Logical. Should models be evaluated based on 'global' performance? See global_validation

withinSE

Logical Models are only selected if they are better than the currently best models Standard error

minVar

Numeric. Number of variables to combine for the first selection. See Details.

trControl

see train

tuneLength

see train

tuneGrid

see train

seed

A random number used for model training

verbose

Logical. Should information about the progress be printed?

cores

Numeric. If > 2, mclapply will be used. see mclapply

...

arguments passed to the classification or regression routine (such as randomForest).

Value

A list of class train. Beside of the usual train content the object contains the vector "selectedvars" and "selectedvars_perf" that give the order of the best variables selected as well as their corresponding performance (starting from the first two variables). It also contains "perf_all" that gives the performance of all model runs.

Details

Models with two predictors are first trained using all possible pairs of predictor variables. The best model of these initial models is kept. On the basis of this best model the predictor variables are iteratively increased and each of the remaining variables is tested for its improvement of the currently best model. The process stops if none of the remaining variables increases the model performance when added to the current best model.

The forward feature selection can be run in parallel with forking on Linux systems (mclapply). Each fork computes a model, which drastically speeds up the runtime - especially of the initial predictor search. The internal cross validation can be run in parallel on all systems. See information on parallel processing of carets train functions for details.

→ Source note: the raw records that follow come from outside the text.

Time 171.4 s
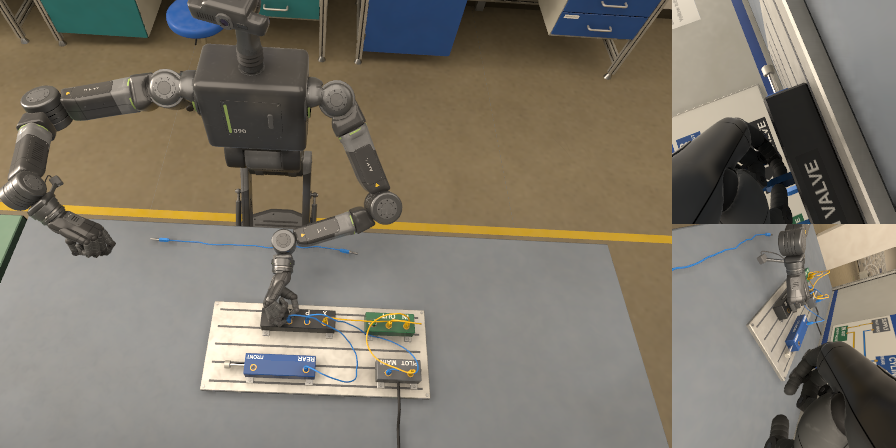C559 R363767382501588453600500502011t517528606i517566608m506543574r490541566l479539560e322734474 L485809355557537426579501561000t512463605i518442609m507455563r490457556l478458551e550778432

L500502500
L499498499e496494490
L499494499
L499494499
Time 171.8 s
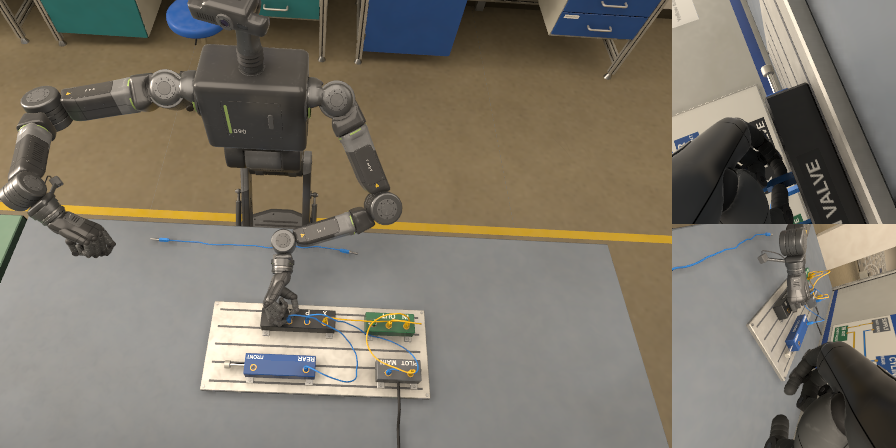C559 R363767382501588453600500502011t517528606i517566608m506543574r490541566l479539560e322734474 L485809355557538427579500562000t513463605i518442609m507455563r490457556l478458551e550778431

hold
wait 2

Using withinSE will favour models with less variables and probably shorten the calculation time

Per Default, the ffs starts with all possible 2-pair combinations. minVar allows to start the selection with more than 2 variables, e.g. minVar=3 starts the ffs testing all combinations of 3 (instead of 2) variables first and then increasing the number. This is important for e.g. neural networks that often cannot make sense of only two variables. It is also relevant if it is assumed that the optimal variables can only be found if more than 2 are considered at the same time.

Note

This variable selection is particularly suitable for spatial cross validations where variable selection MUST be based on the performance of the model for predicting new spatial units. See Meyer et al. (2018) and Meyer et al. (2019) for further details.

References

  • Gasch, C.K., Hengl, T., Gräler, B., Meyer, H., Magney, T., Brown, D.J. (2015): Spatio-temporal interpolation of soil water, temperature, and electrical conductivity in 3D+T: the Cook Agronomy Farm data set. Spatial Statistics 14: 70-90.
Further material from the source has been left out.